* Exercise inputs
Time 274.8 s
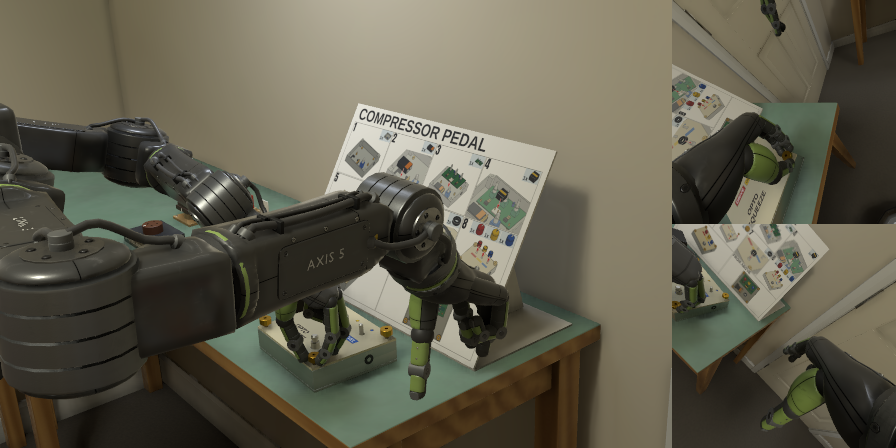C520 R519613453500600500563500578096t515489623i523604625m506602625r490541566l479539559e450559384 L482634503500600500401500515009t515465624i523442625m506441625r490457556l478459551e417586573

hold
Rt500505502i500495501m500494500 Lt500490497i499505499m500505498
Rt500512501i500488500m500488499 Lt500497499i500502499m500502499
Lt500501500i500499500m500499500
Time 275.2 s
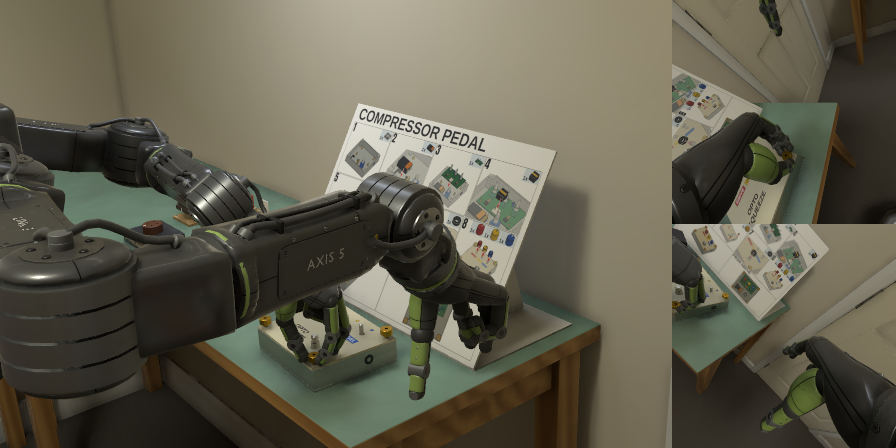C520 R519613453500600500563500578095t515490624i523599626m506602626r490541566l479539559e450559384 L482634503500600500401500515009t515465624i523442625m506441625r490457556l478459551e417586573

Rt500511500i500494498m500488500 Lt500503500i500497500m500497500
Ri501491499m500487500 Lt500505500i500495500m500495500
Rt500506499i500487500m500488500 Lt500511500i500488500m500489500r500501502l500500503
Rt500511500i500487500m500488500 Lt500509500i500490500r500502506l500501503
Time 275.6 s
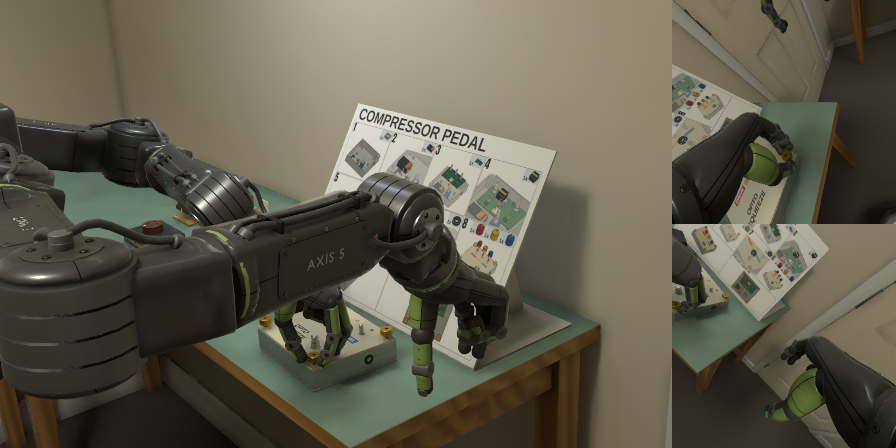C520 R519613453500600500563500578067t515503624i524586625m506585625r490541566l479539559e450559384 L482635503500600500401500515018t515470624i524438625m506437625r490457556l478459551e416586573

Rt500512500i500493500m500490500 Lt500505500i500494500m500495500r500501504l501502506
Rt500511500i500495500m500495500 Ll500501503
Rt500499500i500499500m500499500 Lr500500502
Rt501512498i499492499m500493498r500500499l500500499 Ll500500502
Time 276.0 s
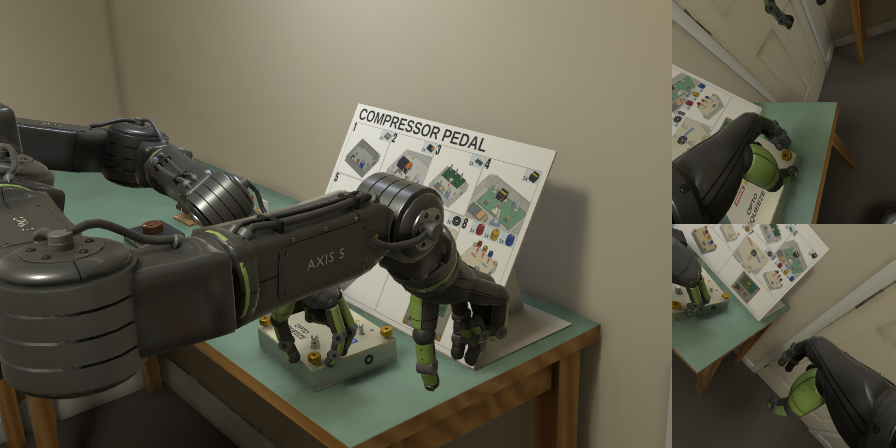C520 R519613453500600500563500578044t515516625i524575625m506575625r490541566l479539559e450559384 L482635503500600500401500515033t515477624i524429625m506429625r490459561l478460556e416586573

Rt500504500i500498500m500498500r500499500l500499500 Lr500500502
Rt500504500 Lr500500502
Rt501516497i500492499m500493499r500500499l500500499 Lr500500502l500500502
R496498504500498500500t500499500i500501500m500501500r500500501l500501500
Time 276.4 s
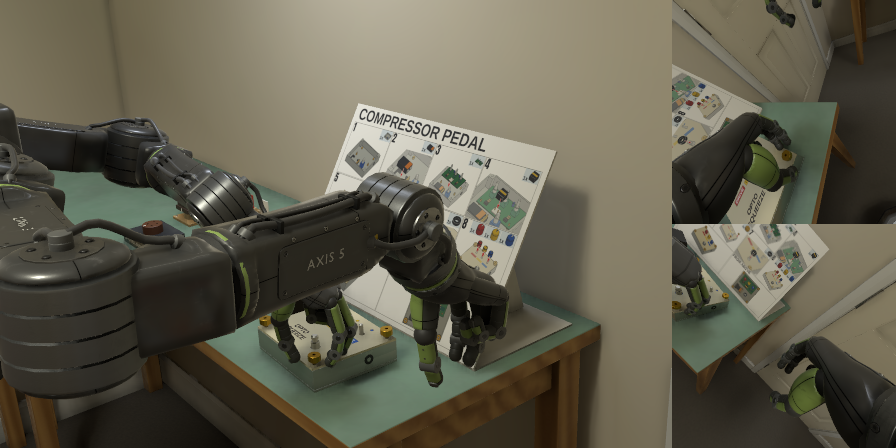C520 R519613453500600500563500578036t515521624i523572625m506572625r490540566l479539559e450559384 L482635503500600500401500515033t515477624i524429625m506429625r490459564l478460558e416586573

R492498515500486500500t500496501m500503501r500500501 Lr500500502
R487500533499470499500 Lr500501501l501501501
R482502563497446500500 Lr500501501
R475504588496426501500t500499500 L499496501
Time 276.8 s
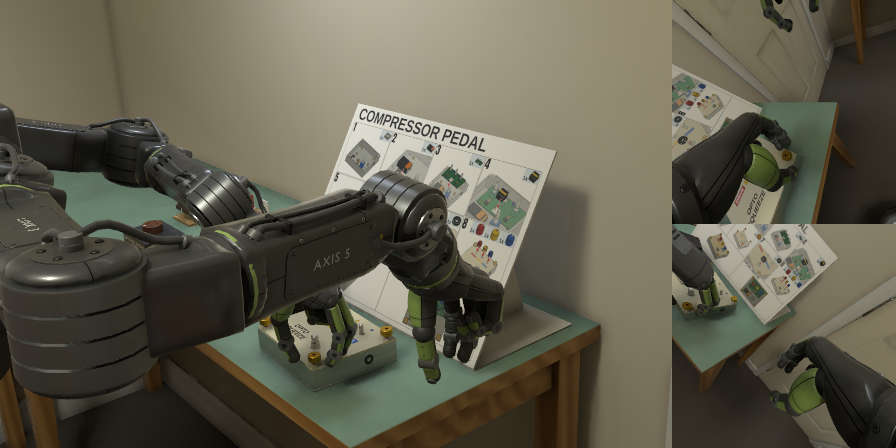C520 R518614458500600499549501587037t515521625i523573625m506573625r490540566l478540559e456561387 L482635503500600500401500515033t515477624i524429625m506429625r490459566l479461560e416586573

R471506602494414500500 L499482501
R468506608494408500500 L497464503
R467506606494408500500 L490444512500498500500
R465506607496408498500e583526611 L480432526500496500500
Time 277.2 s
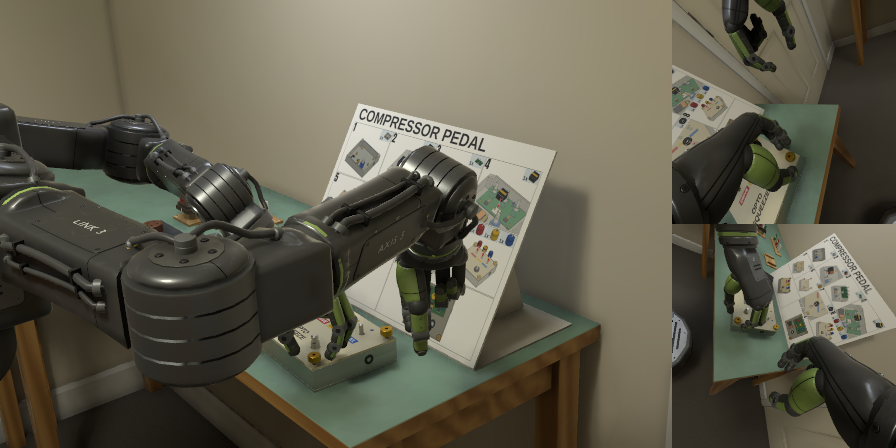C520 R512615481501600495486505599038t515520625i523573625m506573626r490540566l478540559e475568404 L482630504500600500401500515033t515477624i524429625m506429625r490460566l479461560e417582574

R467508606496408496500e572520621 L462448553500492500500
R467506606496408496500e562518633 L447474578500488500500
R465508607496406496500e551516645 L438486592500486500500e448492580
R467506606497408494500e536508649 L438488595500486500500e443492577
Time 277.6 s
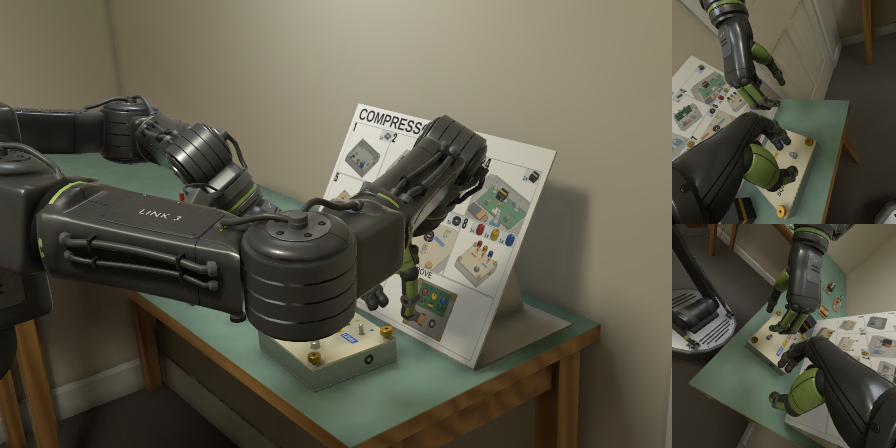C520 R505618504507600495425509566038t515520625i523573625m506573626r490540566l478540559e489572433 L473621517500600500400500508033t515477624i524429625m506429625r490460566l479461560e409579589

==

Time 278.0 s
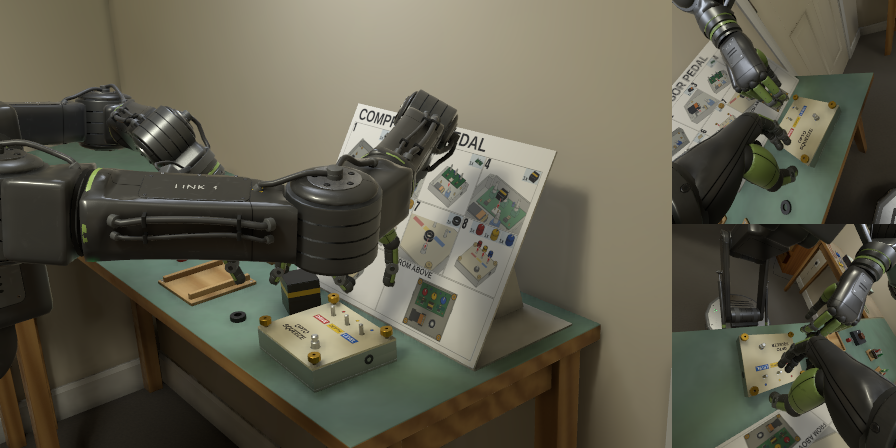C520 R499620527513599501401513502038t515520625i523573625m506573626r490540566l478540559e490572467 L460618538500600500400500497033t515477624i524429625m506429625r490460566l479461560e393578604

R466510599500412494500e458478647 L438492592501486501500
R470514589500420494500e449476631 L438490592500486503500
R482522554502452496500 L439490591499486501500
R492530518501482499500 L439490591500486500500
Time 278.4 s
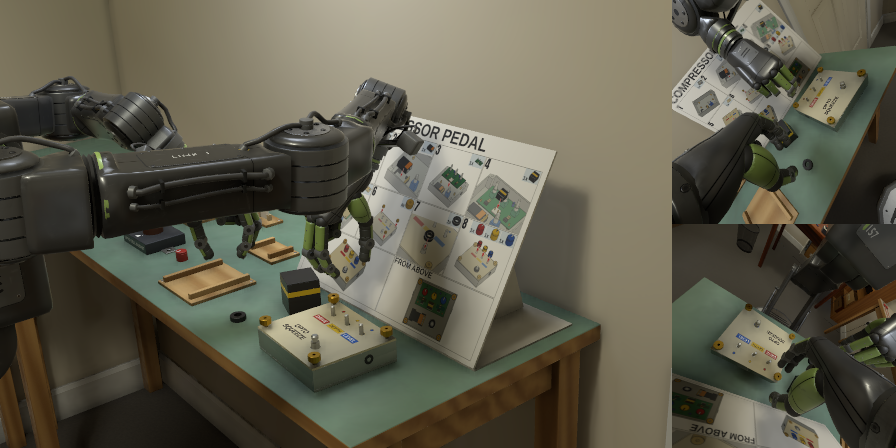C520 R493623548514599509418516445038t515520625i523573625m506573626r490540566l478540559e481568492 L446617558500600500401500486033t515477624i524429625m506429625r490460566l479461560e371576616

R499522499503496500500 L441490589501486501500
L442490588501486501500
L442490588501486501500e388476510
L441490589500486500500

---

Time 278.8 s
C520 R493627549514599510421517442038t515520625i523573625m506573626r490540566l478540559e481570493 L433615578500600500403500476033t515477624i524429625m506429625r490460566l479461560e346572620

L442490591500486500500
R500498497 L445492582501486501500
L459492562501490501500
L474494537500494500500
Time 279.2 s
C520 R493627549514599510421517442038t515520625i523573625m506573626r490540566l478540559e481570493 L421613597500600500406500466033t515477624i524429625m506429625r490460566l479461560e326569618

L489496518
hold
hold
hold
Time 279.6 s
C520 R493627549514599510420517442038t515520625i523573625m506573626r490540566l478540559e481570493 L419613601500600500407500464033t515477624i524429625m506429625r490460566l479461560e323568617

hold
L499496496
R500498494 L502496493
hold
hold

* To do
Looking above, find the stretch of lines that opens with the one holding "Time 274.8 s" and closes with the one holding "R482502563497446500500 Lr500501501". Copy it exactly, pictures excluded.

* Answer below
Time 274.8 s
C520 R519613453500600500563500578096t515489623i523604625m506602625r490541566l479539559e450559384 L482634503500600500401500515009t515465624i523442625m506441625r490457556l478459551e417586573

hold
Rt500505502i500495501m500494500 Lt500490497i499505499m500505498
Rt500512501i500488500m500488499 Lt500497499i500502499m500502499
Lt500501500i500499500m500499500
Time 275.2 s
C520 R519613453500600500563500578095t515490624i523599626m506602626r490541566l479539559e450559384 L482634503500600500401500515009t515465624i523442625m506441625r490457556l478459551e417586573

Rt500511500i500494498m500488500 Lt500503500i500497500m500497500
Ri501491499m500487500 Lt500505500i500495500m500495500
Rt500506499i500487500m500488500 Lt500511500i500488500m500489500r500501502l500500503
Rt500511500i500487500m500488500 Lt500509500i500490500r500502506l500501503
Time 275.6 s
C520 R519613453500600500563500578067t515503624i524586625m506585625r490541566l479539559e450559384 L482635503500600500401500515018t515470624i524438625m506437625r490457556l478459551e416586573

Rt500512500i500493500m500490500 Lt500505500i500494500m500495500r500501504l501502506
Rt500511500i500495500m500495500 Ll500501503
Rt500499500i500499500m500499500 Lr500500502
Rt501512498i499492499m500493498r500500499l500500499 Ll500500502
Time 276.0 s
C520 R519613453500600500563500578044t515516625i524575625m506575625r490541566l479539559e450559384 L482635503500600500401500515033t515477624i524429625m506429625r490459561l478460556e416586573

Rt500504500i500498500m500498500r500499500l500499500 Lr500500502
Rt500504500 Lr500500502
Rt501516497i500492499m500493499r500500499l500500499 Lr500500502l500500502
R496498504500498500500t500499500i500501500m500501500r500500501l500501500
Time 276.4 s
C520 R519613453500600500563500578036t515521624i523572625m506572625r490540566l479539559e450559384 L482635503500600500401500515033t515477624i524429625m506429625r490459564l478460558e416586573

R492498515500486500500t500496501m500503501r500500501 Lr500500502
R487500533499470499500 Lr500501501l501501501
R482502563497446500500 Lr500501501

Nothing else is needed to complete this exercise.